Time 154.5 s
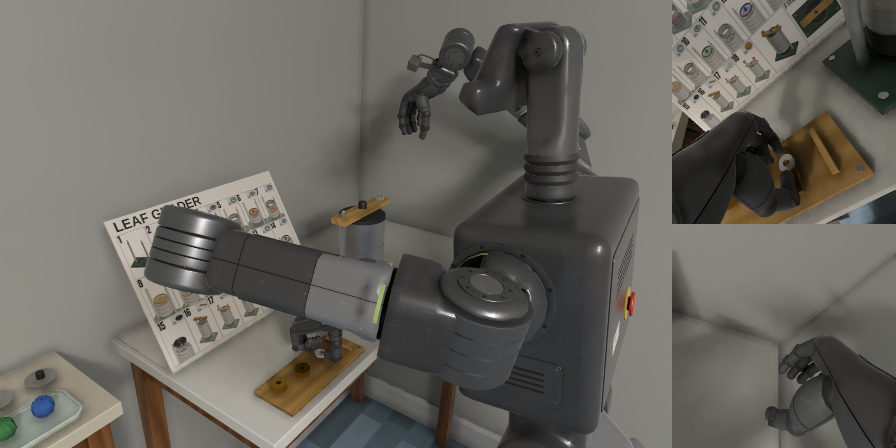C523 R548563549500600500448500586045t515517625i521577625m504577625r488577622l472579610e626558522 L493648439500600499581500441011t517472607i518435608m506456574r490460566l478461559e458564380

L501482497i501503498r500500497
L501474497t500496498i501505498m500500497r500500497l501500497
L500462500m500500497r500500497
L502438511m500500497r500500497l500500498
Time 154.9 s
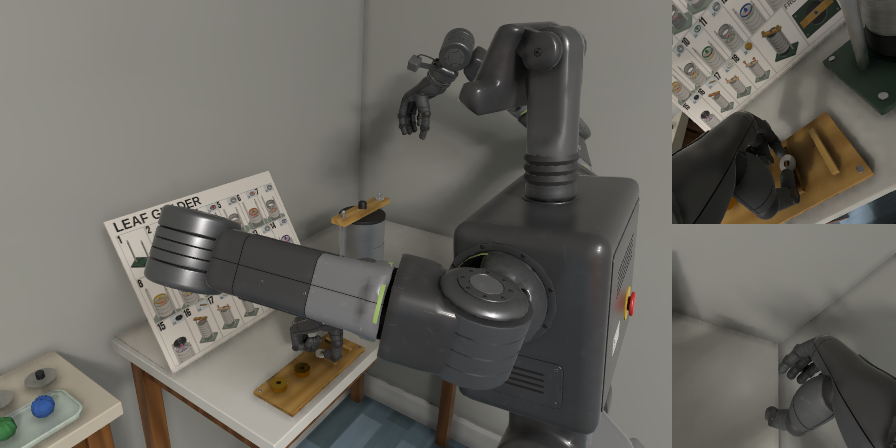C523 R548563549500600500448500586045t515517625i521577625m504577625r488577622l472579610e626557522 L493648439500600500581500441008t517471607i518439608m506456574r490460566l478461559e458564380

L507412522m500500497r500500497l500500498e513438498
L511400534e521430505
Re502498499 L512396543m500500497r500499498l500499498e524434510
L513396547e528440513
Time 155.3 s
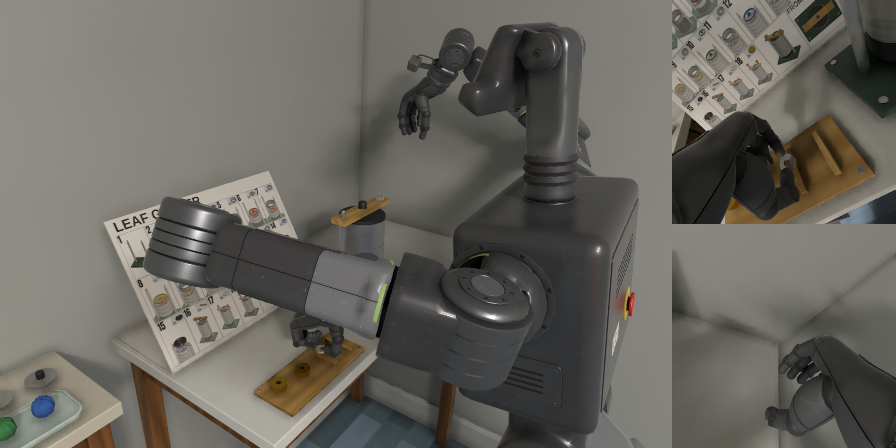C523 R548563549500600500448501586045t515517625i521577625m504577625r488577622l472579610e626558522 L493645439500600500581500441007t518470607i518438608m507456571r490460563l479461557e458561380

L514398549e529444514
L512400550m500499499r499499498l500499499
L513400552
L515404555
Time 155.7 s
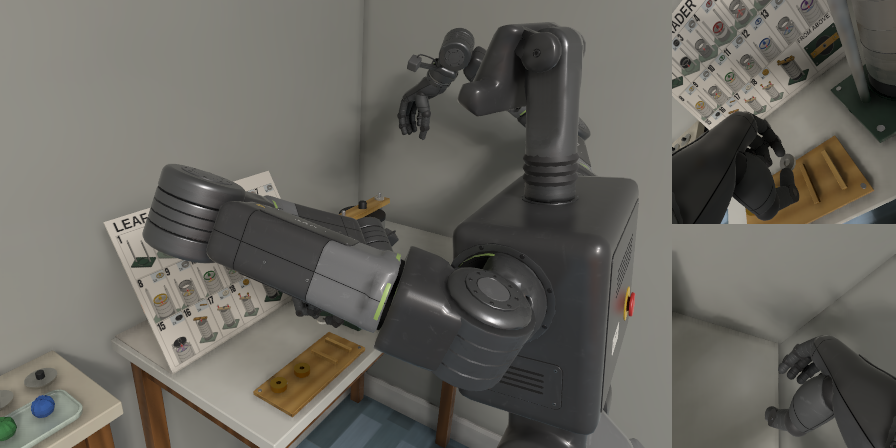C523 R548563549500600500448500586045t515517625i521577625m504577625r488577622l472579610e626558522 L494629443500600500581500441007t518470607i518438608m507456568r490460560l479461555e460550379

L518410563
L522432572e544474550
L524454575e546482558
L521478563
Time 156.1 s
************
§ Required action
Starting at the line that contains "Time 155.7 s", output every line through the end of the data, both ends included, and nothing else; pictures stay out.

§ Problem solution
Time 155.7 s
C523 R548563549500600500448500586045t515517625i521577625m504577625r488577622l472579610e626558522 L494629443500600500581500441007t518470607i518438608m507456568r490460560l479461555e460550379

L518410563
L522432572e544474550
L524454575e546482558
L521478563
Time 156.1 s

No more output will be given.